When a traditional (slower) hedge fund buys a large amount of Stock A, a HFT hedge fund will detect that.

The HFT hedge fund will then buy all the Stock A on the other exchanges and sell it back to the slower hedge fund for a small profit.

The HFT hedge fund might do this millions of times over a day.

Statistical Arbitrage

A large number of similar stocks might move in a similar manner. When any of the stocks diverge, the high-frequency trader will buy the cheaper one and/or short the pricier one.

Index Arbitrage

An index or exchange-traded fund is designed to track the returns of an index such as the S&P500.

Other strategies

HFT is a secretive field. Once a strategy is revealed and the other funds join in, the profit opportunity disappears fast.

Thus, many new strategies are innovated everyday and are not known to the general public.

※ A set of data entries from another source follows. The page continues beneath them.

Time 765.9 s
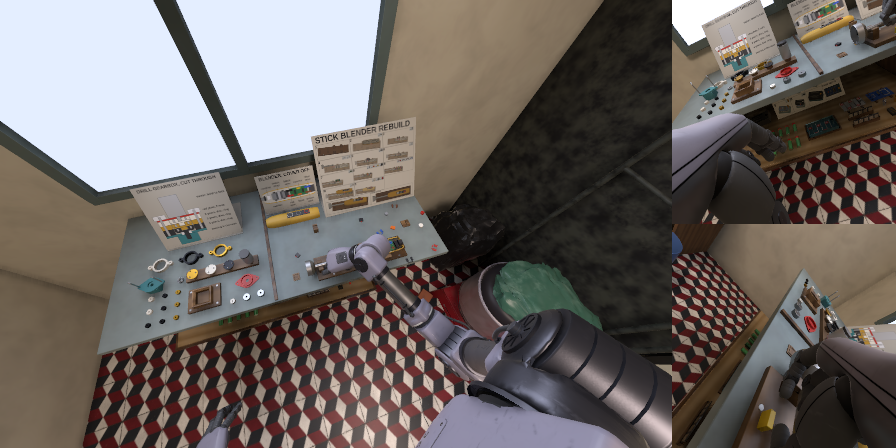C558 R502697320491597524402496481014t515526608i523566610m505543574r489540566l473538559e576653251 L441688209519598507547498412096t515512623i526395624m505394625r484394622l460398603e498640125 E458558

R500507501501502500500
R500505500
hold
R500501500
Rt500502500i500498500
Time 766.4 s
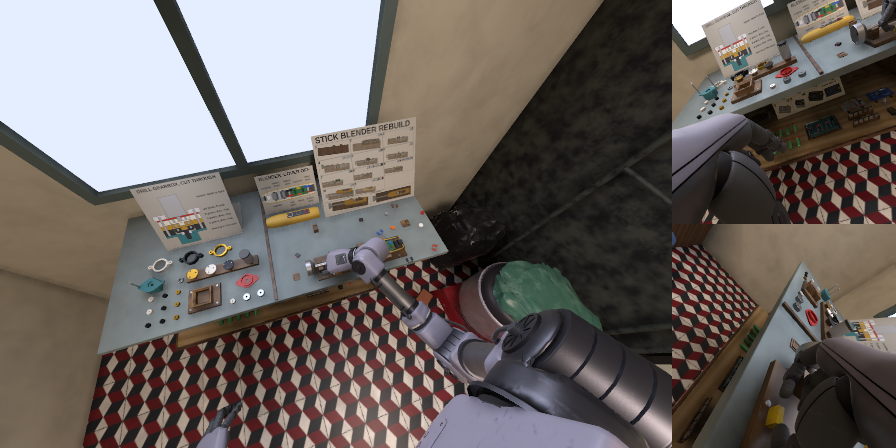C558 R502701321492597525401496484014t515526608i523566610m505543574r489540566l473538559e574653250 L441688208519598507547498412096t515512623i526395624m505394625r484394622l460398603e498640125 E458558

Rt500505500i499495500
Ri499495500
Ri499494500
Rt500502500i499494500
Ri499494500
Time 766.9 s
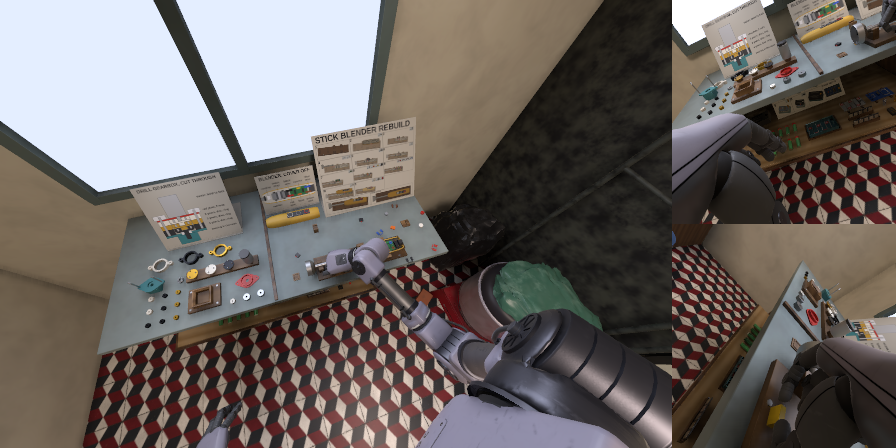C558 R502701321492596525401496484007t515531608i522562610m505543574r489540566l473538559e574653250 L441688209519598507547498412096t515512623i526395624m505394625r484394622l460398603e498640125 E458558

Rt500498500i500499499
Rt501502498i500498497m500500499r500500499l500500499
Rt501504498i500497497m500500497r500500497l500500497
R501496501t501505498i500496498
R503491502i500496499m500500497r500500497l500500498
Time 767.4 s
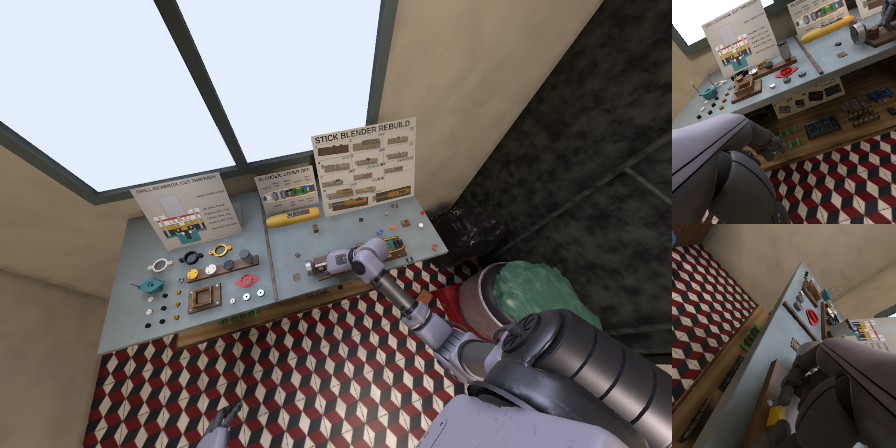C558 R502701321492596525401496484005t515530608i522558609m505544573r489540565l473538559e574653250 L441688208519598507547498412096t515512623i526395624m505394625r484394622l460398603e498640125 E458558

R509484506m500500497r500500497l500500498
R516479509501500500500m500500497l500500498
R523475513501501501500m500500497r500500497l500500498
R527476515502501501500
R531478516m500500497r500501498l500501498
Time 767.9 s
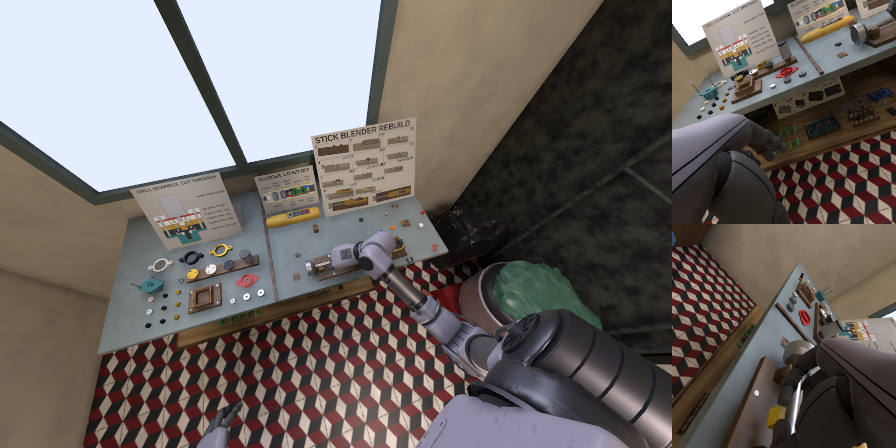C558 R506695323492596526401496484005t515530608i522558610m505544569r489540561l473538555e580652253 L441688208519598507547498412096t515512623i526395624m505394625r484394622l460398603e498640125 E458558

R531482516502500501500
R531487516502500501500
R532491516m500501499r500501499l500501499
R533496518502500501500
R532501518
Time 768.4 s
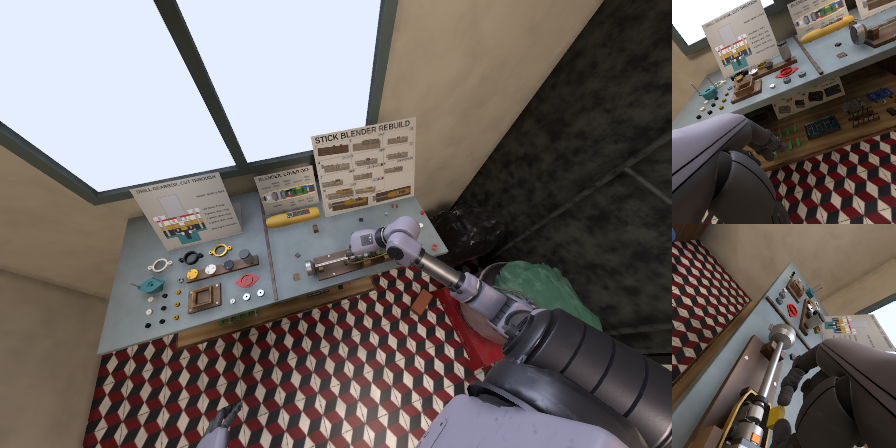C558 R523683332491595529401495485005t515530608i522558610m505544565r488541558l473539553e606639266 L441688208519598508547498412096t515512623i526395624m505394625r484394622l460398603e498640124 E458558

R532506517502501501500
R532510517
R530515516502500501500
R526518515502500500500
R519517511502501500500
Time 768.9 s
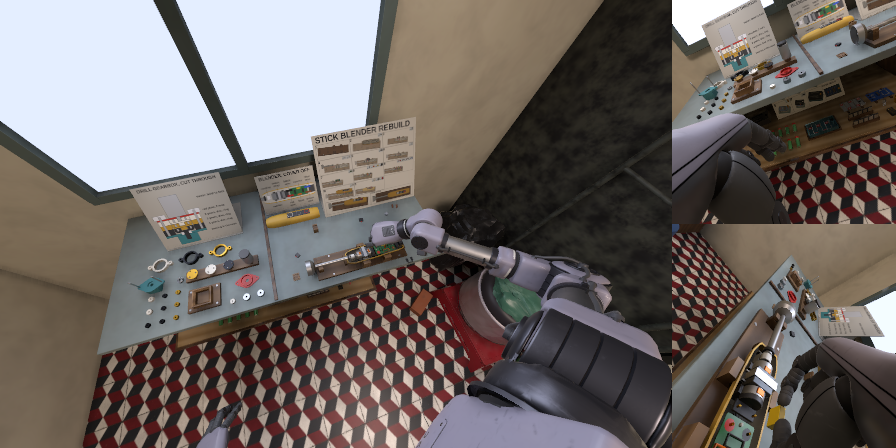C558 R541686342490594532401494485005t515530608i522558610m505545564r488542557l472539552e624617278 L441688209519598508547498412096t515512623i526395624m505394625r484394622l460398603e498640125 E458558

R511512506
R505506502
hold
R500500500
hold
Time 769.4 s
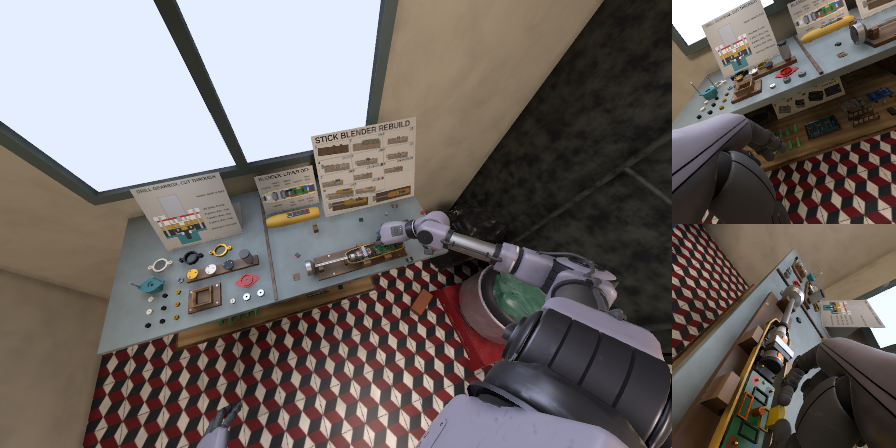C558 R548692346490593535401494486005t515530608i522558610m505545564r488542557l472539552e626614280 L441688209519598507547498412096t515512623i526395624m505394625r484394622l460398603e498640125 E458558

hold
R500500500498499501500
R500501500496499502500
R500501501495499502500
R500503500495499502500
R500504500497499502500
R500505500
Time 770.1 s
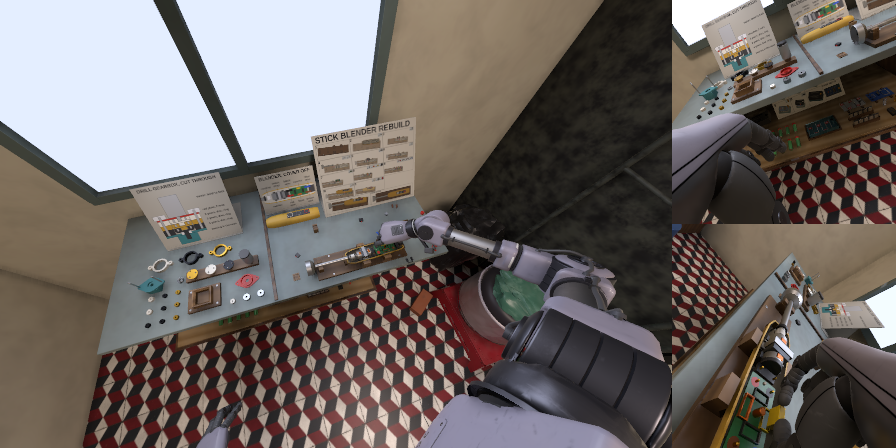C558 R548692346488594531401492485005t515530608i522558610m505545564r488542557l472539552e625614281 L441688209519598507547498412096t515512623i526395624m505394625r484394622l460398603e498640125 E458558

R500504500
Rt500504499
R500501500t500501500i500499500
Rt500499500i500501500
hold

Investment in infrastructure

HFT funds spend hundreds of millions on hardware and software infrastructure to reduce their computing and communication speed by the milliseconds.

Since relative speed is more important than absolute speed, HFT funds constantly try to be faster than their rivals.

Investments in infrastructure includes building a straight tunnel to lay communication lines and shifting their servers right beside the exchange’s servers.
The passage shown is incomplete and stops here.